Was ist Acro Yoga?
Entstehung und das erste Vierteljahrhundert
Acro Yoga ist eine Mischung aus Akrobatik und sanften Bewegungsformen, die um die Jahrtausendwende in zwei verschiedenen Ansätzen (und möglicherweise unabhängig voneinander) entstand:
AcroYoga Montreal: Jesse Goldberg und Eugene Poku entwickelten um 1999 in Kanada eine Form von Hebefiguren, die von Tanz und Kontaktimprovisation inspiriert war. Diese Variante legte den Fokus auf fließende Bewegungen und Gemeinschaft. Zunächst als „ContactAcro“ bezeichnet, führte ein Prozess der Weiterentwicklung, bei dem die Praxis an das vorherrschende Bild von Yoga angepasst wurde, 2003 sowohl zur Gründung von „AcroYoga Montreal“ als auch zur Umbenennung der Praxis in „AcroYoga“. Die dazugehörige Domain, die Jesse und Eugene wählten, war: acroyoga.com.

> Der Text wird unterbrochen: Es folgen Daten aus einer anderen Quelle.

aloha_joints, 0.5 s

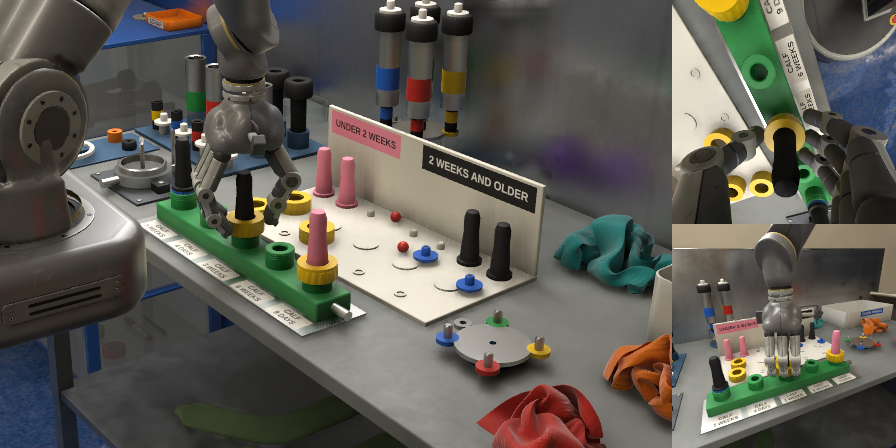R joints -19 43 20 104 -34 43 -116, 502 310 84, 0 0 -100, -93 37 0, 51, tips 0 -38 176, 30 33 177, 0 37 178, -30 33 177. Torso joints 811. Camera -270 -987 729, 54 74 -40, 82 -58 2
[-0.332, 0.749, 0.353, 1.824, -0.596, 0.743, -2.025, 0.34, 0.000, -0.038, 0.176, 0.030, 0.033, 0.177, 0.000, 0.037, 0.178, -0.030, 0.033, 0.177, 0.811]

AcroYoga Intl.: In den USA kombinierte nur etwas später Jason Nemer zusammen mit Jenny Sauer-Klein akrobatische Hebefiguren mit Thai Massage und „Therapeutic Flying“ und gründete 2003 „AcroYoga International“ („AcroYoga Intl.“) in Los Angeles, Kalifornien. Diese Variante war aufgrund von Jasons starkem akrobatischen Hintergrund dynamischer und akrobatischer ausgerichtet als jene aus Kanada. Zum Ausgleich zu dieser kraftvollen Praxis, die er in Anlehnung an die Begrifflichkeiten, die zu jener Zeit im Yoga en vogue waren, auch als „Solar“ bezeichnete, enthielt sie – zumindest anfangs – die beiden oben genannten sanften Praktiken, die Jason unter dem Begriff „Lunar“ zusammenfasste. Die dazugehörige Domain wurde als acroyoga.org registriert, da die .com-Domain von Eugene und Jesse nur Monate zuvor besetzt worden war.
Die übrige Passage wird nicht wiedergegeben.